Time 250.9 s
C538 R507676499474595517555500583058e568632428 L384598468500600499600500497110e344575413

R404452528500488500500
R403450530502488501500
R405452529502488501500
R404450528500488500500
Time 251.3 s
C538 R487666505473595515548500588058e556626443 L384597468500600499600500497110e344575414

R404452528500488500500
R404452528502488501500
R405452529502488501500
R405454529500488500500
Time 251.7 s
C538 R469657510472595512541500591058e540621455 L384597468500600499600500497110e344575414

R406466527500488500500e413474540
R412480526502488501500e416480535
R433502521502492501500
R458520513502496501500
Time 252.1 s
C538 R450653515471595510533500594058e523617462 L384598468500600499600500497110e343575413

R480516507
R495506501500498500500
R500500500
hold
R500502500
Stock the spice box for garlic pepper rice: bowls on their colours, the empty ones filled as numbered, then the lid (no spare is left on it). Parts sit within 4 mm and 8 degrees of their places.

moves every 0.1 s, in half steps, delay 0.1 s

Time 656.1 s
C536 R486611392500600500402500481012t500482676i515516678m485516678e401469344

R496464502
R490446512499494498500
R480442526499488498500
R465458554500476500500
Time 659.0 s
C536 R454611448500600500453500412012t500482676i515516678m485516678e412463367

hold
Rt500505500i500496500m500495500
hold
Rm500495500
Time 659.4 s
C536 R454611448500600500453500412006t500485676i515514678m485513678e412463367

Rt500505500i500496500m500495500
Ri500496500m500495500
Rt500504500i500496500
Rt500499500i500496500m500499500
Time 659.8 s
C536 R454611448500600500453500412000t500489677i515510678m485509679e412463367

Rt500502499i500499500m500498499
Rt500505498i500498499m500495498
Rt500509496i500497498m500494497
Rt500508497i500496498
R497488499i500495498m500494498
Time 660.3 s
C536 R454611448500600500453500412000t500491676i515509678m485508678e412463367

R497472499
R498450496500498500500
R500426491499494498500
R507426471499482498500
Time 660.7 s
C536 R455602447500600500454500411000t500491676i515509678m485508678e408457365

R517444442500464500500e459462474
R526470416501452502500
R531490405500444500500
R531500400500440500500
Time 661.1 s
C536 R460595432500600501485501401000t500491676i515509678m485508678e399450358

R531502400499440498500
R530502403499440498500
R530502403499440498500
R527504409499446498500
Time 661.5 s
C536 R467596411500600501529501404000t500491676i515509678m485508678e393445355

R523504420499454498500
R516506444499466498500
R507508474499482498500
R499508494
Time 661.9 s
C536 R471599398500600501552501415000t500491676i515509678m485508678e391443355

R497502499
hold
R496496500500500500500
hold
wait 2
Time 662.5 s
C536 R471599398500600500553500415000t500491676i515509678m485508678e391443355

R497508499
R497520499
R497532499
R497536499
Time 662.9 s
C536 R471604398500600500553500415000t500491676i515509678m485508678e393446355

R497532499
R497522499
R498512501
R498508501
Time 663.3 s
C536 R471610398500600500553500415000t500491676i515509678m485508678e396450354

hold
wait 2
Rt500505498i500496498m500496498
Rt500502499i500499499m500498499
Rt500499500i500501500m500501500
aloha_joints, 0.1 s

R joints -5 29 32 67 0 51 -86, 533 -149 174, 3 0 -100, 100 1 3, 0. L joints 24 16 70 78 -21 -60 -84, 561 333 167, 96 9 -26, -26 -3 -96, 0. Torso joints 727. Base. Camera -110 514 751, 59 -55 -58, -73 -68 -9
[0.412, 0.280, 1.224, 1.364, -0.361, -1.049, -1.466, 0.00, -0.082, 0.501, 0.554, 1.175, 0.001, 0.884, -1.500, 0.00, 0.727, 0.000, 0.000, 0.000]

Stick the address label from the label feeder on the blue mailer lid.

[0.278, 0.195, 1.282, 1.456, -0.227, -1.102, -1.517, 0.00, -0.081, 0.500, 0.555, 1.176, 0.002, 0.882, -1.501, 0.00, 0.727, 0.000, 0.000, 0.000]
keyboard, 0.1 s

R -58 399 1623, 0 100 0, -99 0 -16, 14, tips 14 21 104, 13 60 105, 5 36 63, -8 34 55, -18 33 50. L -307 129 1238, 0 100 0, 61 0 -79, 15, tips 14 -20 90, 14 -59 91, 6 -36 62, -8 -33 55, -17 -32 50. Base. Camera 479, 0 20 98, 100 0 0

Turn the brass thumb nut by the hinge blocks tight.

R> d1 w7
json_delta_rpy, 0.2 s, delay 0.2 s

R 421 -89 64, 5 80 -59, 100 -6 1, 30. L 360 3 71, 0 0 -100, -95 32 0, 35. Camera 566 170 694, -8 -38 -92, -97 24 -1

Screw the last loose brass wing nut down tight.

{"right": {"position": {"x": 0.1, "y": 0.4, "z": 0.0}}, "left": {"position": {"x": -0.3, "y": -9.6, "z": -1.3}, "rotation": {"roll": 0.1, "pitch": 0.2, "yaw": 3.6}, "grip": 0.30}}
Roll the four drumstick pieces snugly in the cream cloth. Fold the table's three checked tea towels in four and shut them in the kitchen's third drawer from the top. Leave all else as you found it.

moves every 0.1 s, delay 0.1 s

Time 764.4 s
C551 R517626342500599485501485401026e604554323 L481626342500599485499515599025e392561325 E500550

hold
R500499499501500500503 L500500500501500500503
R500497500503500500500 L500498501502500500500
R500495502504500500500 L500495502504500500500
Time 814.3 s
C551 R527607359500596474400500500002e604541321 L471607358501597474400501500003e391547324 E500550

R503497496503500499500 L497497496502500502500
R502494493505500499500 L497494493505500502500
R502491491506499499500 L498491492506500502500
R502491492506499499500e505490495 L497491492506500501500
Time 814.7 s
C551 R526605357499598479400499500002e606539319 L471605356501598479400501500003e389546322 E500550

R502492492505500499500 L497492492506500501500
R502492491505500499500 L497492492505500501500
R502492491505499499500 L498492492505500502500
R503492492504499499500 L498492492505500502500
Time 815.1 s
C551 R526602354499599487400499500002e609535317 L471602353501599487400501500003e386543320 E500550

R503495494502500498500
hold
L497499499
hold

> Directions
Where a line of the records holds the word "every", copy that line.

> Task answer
moves every 0.1 s, in half steps, delay 0.1 s
moves every 0.1 s, delay 0.1 s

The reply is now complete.